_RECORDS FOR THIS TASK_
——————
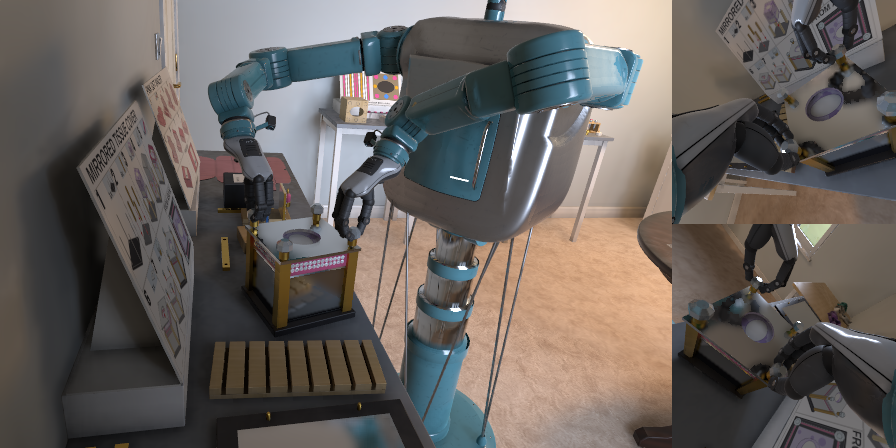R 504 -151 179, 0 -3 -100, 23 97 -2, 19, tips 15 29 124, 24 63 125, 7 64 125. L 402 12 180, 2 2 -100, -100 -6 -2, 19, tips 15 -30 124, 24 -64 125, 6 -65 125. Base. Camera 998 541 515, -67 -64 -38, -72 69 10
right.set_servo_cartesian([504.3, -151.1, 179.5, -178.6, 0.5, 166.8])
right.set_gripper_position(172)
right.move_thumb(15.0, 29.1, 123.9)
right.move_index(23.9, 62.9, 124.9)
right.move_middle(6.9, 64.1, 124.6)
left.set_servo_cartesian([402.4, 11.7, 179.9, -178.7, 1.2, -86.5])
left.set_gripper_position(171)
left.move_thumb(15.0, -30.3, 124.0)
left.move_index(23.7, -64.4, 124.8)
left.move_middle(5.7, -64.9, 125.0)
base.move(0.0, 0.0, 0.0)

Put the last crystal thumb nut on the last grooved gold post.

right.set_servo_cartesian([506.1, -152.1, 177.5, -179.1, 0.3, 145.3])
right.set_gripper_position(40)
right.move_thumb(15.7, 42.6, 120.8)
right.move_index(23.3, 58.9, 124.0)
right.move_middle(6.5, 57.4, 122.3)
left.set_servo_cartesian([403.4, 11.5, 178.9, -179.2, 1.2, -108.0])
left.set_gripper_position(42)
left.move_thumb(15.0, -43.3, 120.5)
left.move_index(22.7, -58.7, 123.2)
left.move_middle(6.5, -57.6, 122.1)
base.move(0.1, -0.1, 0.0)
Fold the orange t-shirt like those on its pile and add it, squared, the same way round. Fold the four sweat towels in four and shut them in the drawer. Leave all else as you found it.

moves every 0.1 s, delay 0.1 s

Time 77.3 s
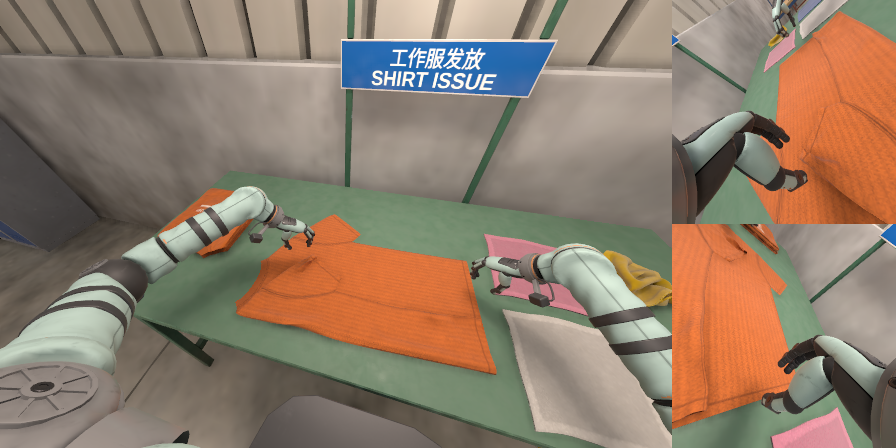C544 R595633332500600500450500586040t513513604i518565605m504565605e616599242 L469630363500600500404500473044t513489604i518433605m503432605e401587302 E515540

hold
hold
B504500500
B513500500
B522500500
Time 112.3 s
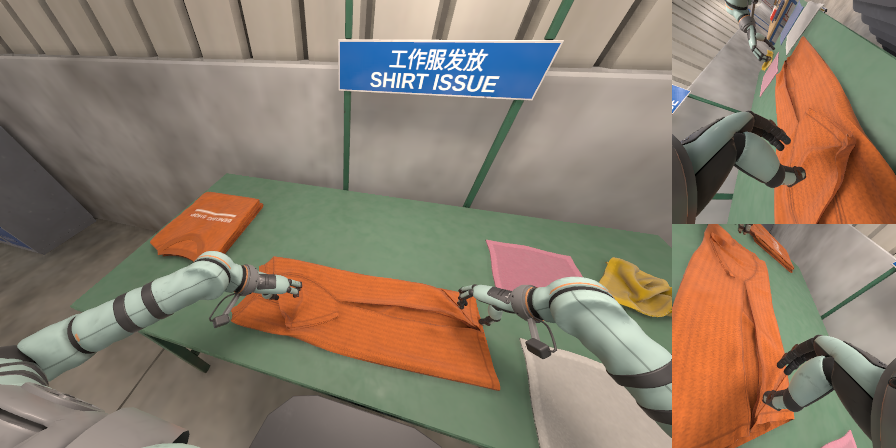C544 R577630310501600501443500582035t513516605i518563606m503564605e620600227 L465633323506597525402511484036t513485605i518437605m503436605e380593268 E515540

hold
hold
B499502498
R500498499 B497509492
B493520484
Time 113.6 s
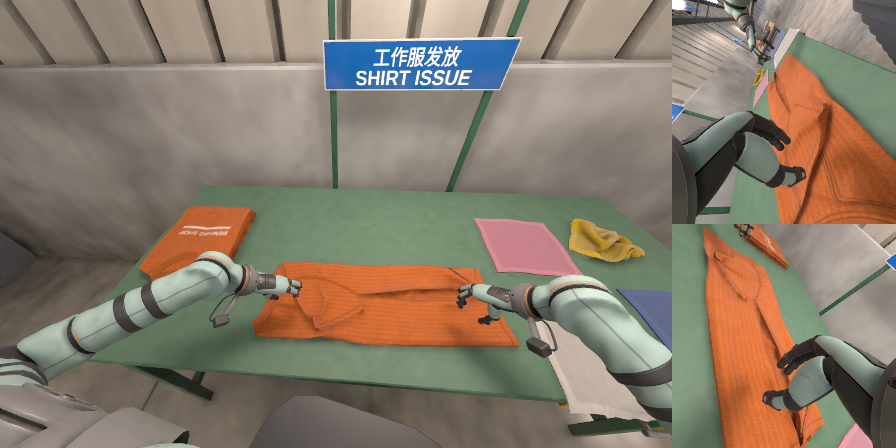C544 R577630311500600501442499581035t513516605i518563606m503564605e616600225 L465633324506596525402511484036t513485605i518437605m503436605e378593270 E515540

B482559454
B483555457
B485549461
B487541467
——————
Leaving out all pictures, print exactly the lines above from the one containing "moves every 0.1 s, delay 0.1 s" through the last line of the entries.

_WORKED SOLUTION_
moves every 0.1 s, delay 0.1 s

Time 77.3 s
C544 R595633332500600500450500586040t513513604i518565605m504565605e616599242 L469630363500600500404500473044t513489604i518433605m503432605e401587302 E515540

hold
hold
B504500500
B513500500
B522500500
Time 112.3 s
C544 R577630310501600501443500582035t513516605i518563606m503564605e620600227 L465633323506597525402511484036t513485605i518437605m503436605e380593268 E515540

hold
hold
B499502498
R500498499 B497509492
B493520484
Time 113.6 s
C544 R577630311500600501442499581035t513516605i518563606m503564605e616600225 L465633324506596525402511484036t513485605i518437605m503436605e378593270 E515540

B482559454
B483555457
B485549461
B487541467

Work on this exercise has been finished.